Data Analysis Project
Project Overview
"Conduct an original data analysis investigation using real air quality data, applying statistical and visualization methods to answer a research question of your choosing."
Project Options
Option A: Trend Analysis
Analyze 10+ years of data to detect trends.
- Is air quality improving or worsening?
- How do trends vary by pollutant?
- What factors explain observed trends?
Option B: Spatial Analysis
Compare air quality across locations.
- Urban vs. suburban vs. rural differences
- Environmental justice analysis
- Near-road vs. background sites
Option C: Event Analysis
Study air quality during specific events.
- Wildfire smoke episodes
- COVID-19 lockdown effects
- Holiday fireworks impacts
Option D: Predictive Modeling
Build and evaluate forecast models.
- Next-day concentration prediction
- AQI category classification
- Model comparison study
Project Requirements
Minimum Data Requirements
- At least 1 year of data (or equivalent for spatial analysis)

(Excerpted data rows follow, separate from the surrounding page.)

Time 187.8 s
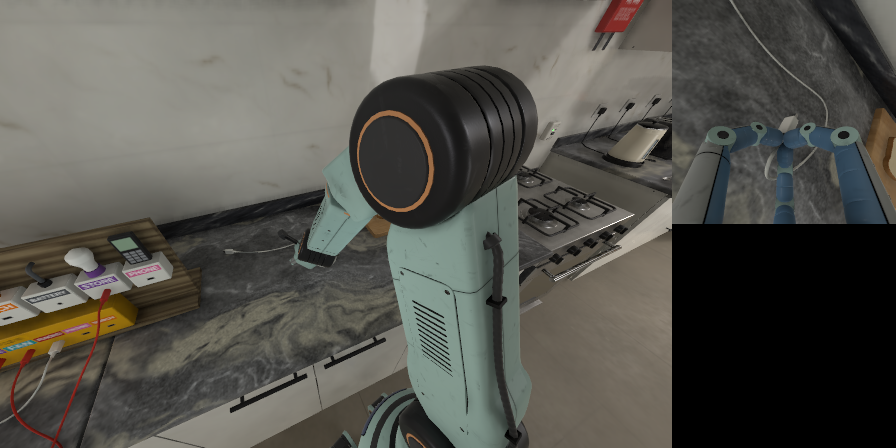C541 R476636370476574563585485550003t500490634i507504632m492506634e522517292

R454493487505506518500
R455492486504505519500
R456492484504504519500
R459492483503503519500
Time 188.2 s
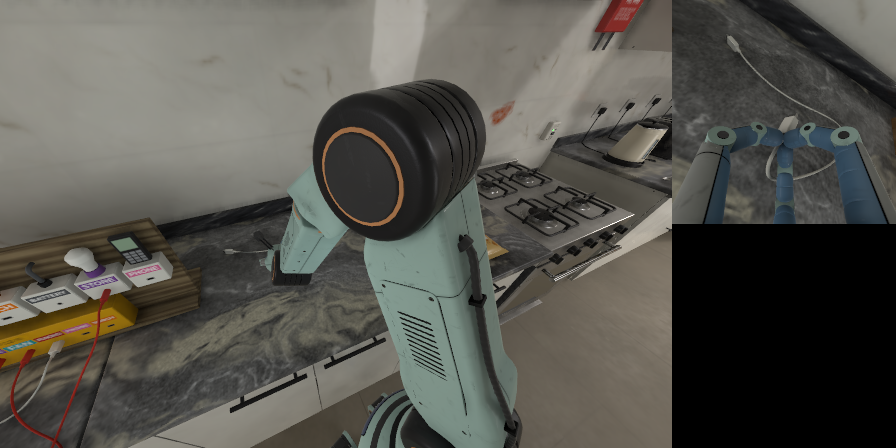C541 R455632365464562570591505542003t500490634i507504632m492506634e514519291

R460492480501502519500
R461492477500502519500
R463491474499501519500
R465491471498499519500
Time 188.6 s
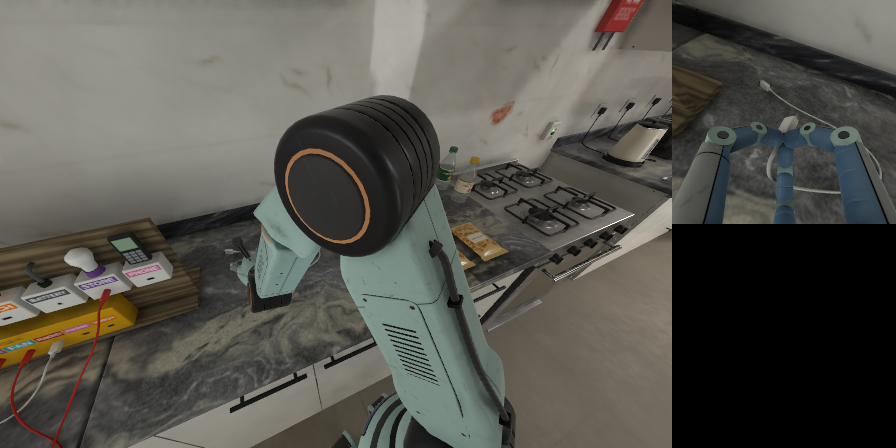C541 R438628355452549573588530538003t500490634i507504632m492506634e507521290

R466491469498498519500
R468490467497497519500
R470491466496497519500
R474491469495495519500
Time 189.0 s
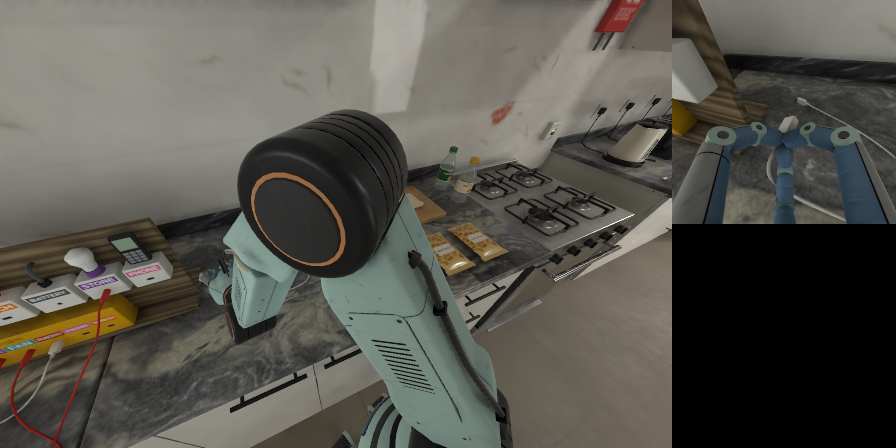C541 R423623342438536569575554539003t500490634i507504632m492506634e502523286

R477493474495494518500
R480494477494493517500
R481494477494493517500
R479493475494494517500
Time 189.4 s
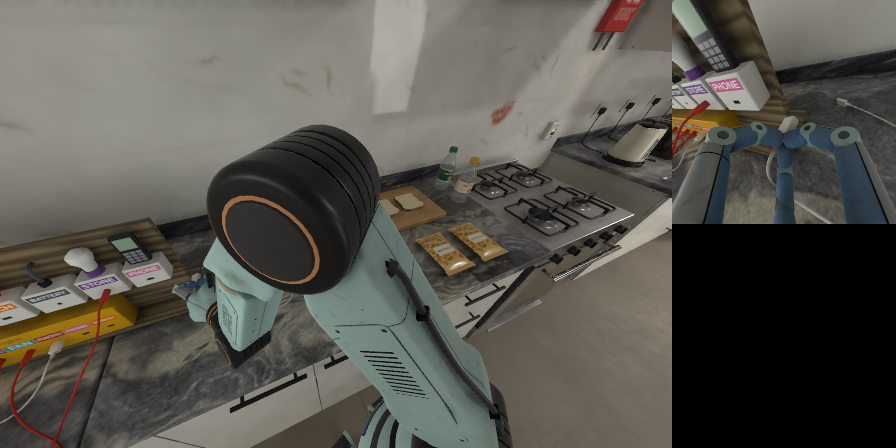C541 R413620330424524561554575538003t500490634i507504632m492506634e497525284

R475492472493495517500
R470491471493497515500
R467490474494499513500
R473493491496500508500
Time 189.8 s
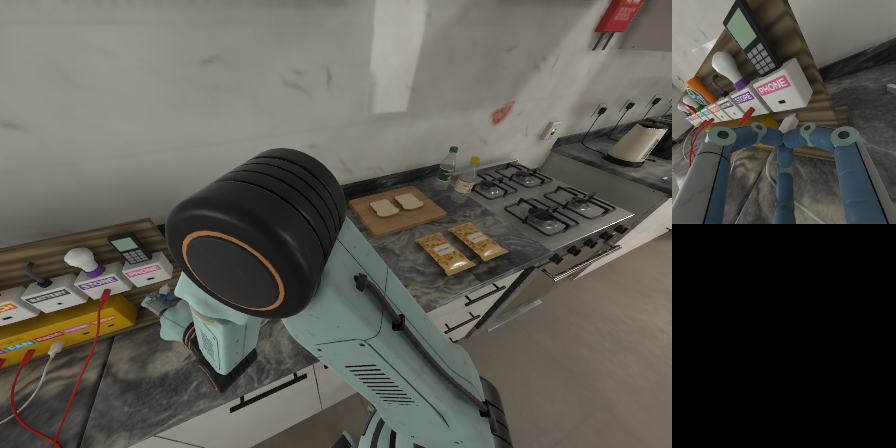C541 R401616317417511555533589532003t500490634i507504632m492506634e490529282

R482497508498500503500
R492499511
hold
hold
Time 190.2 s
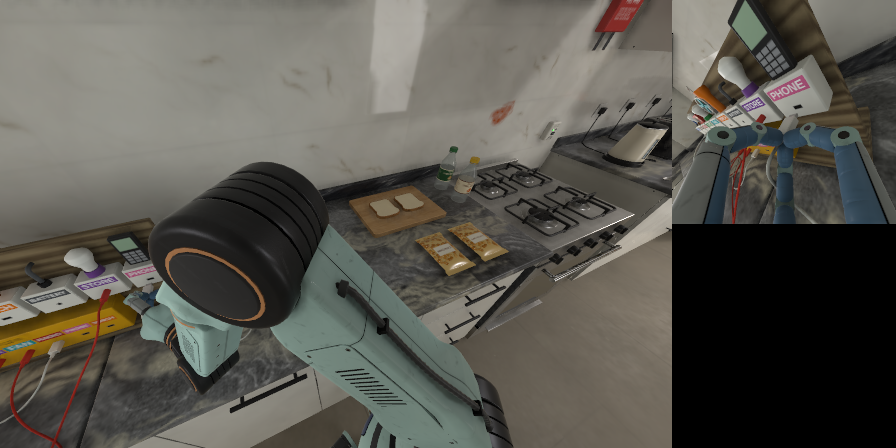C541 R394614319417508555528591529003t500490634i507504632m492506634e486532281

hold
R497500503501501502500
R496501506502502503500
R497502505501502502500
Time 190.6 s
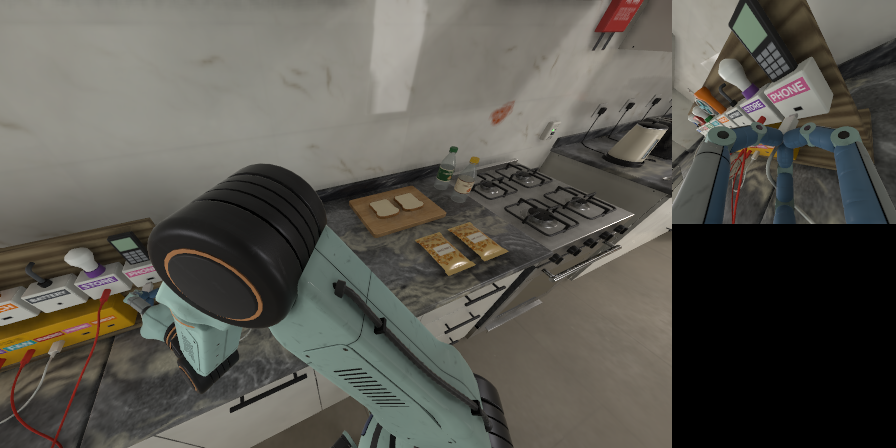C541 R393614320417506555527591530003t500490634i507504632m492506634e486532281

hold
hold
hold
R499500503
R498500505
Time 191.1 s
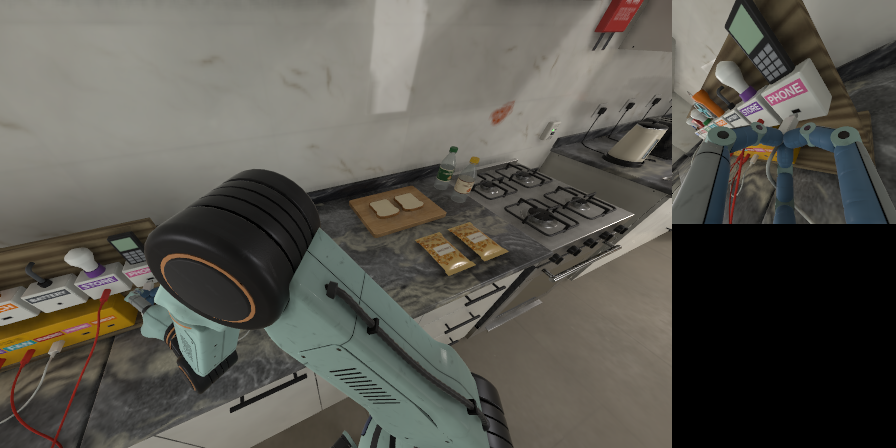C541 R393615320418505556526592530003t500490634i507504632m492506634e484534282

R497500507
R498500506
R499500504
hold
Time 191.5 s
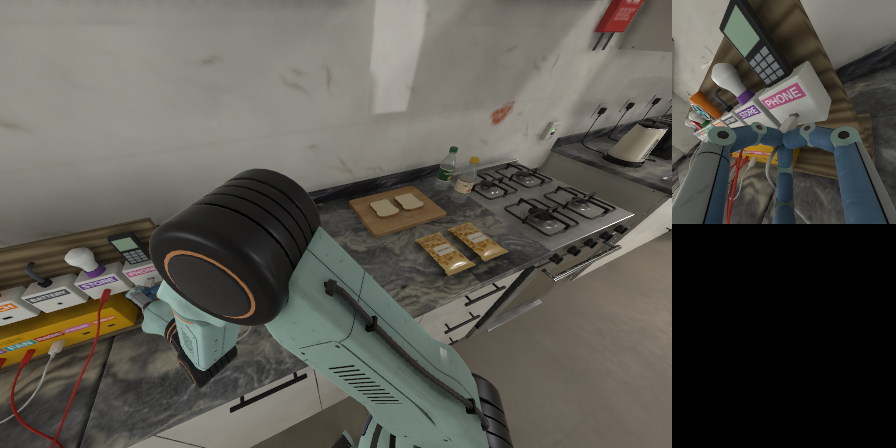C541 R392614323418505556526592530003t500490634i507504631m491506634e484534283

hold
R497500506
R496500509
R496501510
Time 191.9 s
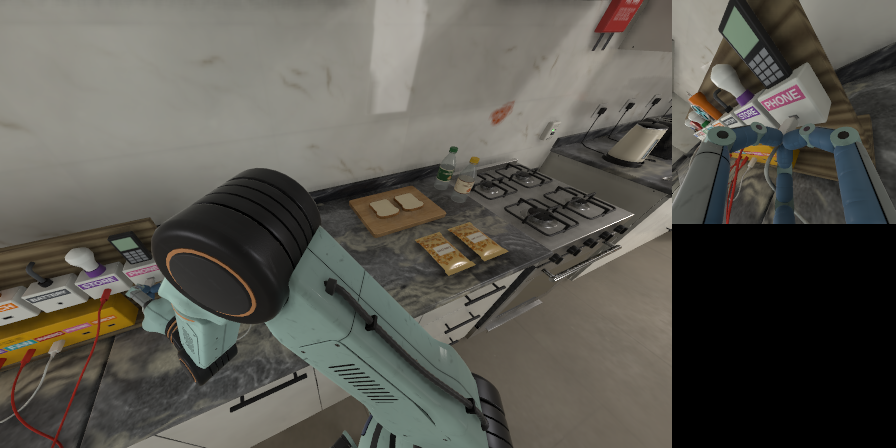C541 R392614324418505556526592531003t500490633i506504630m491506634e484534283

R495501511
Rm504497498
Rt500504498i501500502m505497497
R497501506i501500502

- Data from at least 2 sources (e.g., AQS + meteorology, multiple sites)
- At least 1000 data points total
Analysis Requirements
- Descriptive statistics (mean, median, percentiles, etc.)
- At least one inferential statistical test (regression, t-test, etc.)
- Appropriate handling of missing data
Visualization Requirements
- At least 4 distinct visualizations
- Different chart types (not 4 line plots)
- Professional formatting and labeling
Deliverables
Technical Report (50%)
- Introduction and research question
- Data description and sources
- Methods (analysis approach)
- Results with visualizations
- Discussion and conclusions
- Limitations and future work
- References
Presentation (30%)
- 10-minute oral presentation
- Slides with key visualizations
- Clear explanation for general audience
- Response to questions
Reproducibility Package (20%)
- Data files (or access instructions)
- Analysis code/spreadsheet
- Documentation for replication
Assessment Rubric
| Criterion | Excellent (4) | Proficient (3) | Developing (2) | Beginning (1) |
|---|---|---|---|---|
| Research Question | Clear, focused, answerable with data | Good question, minor issues | Vague or too broad | No clear question |
| Data Quality | Appropriate data, documented, quality-checked | Good data with documentation | Limited documentation | Inappropriate data |
| Analysis | Appropriate methods, correctly applied | Good methods, minor issues | Some methodological problems | Inappropriate methods |
| Visualization | Clear, effective, professional | Good visualizations | Adequate but issues | Poor or misleading |
| Conclusions | Well-supported, acknowledges limitations | Generally supported | Overreach from data | Unsupported claims |
| Communication | Clear, well-organized, professional | Clear presentation | Unclear in places | Difficult to follow |
Timeline
| Week | Milestone | Deliverable |
|---|---|---|
| 1 | Topic selection and data acquisition | Proposal (1 page) |
| 2 | Data cleaning and exploration | Initial EDA summary |
| 3 | Analysis and visualization | Draft figures |
| 4 | Report writing and presentation prep | Final report and slides |
Unit Summary
This unit has introduced data science methods for air quality analysis: from diverse data sources and statistical techniques to machine learning and visualization. The capstone project challenges you to synthesize these skills by conducting original research. The ability to work with real data, apply appropriate methods, and communicate findings clearly is valuable far beyond air quality - these are transferable skills for any data-rich field.